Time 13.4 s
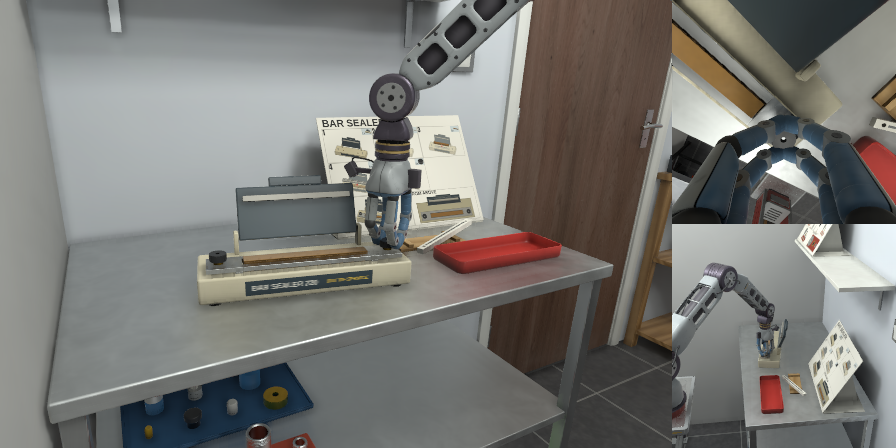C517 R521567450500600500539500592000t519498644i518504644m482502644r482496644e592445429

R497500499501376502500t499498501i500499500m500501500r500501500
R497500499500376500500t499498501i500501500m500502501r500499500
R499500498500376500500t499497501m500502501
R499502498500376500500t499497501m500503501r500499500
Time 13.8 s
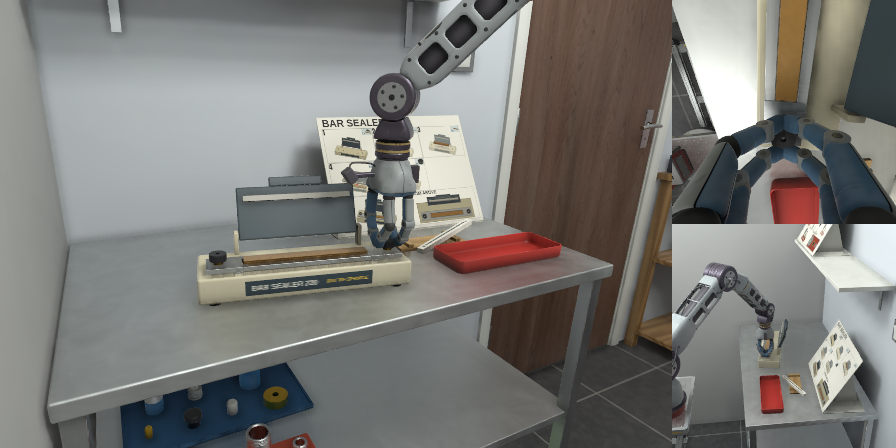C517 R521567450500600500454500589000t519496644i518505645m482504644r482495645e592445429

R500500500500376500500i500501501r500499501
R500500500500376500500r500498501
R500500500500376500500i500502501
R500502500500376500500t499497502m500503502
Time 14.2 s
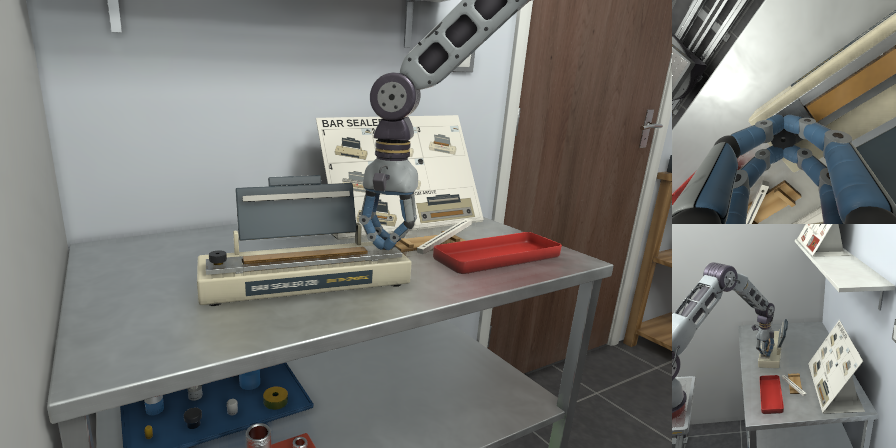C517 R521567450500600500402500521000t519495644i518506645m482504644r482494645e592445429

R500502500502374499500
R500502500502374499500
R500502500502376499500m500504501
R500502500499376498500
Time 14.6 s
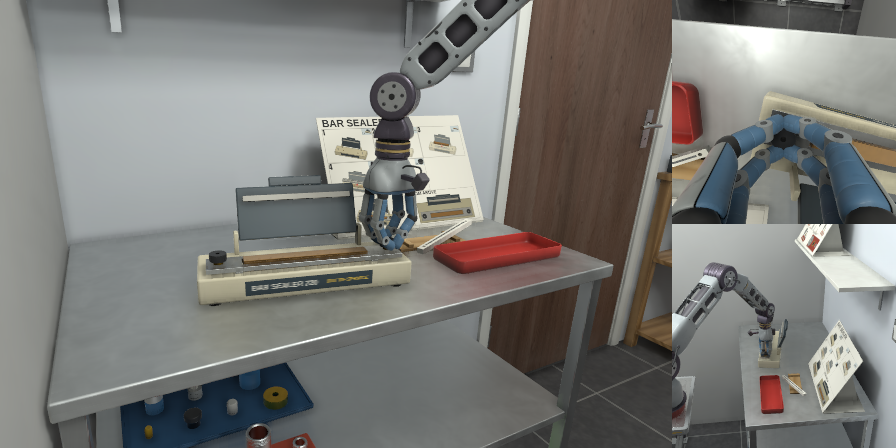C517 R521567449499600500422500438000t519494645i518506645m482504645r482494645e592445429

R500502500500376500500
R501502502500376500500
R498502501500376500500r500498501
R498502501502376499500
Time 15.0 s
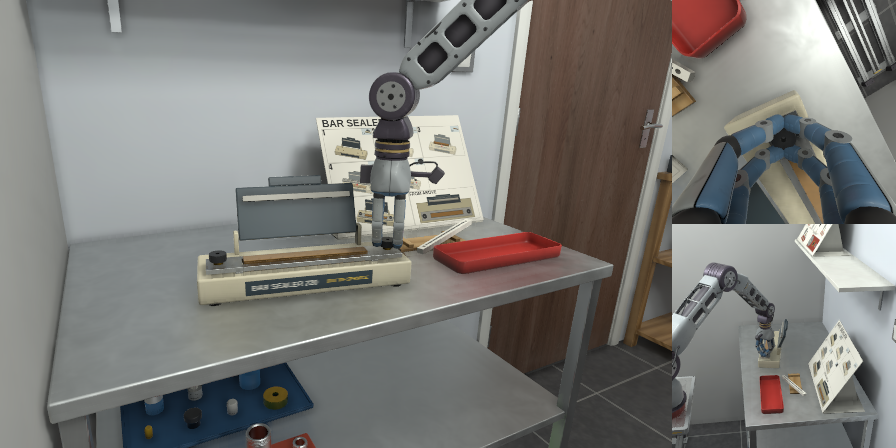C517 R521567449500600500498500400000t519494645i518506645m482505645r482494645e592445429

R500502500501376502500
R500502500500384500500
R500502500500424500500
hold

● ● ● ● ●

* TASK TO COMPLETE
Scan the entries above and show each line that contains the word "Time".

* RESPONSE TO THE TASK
Time 13.4 s
Time 13.8 s
Time 14.2 s
Time 14.6 s
Time 15.0 s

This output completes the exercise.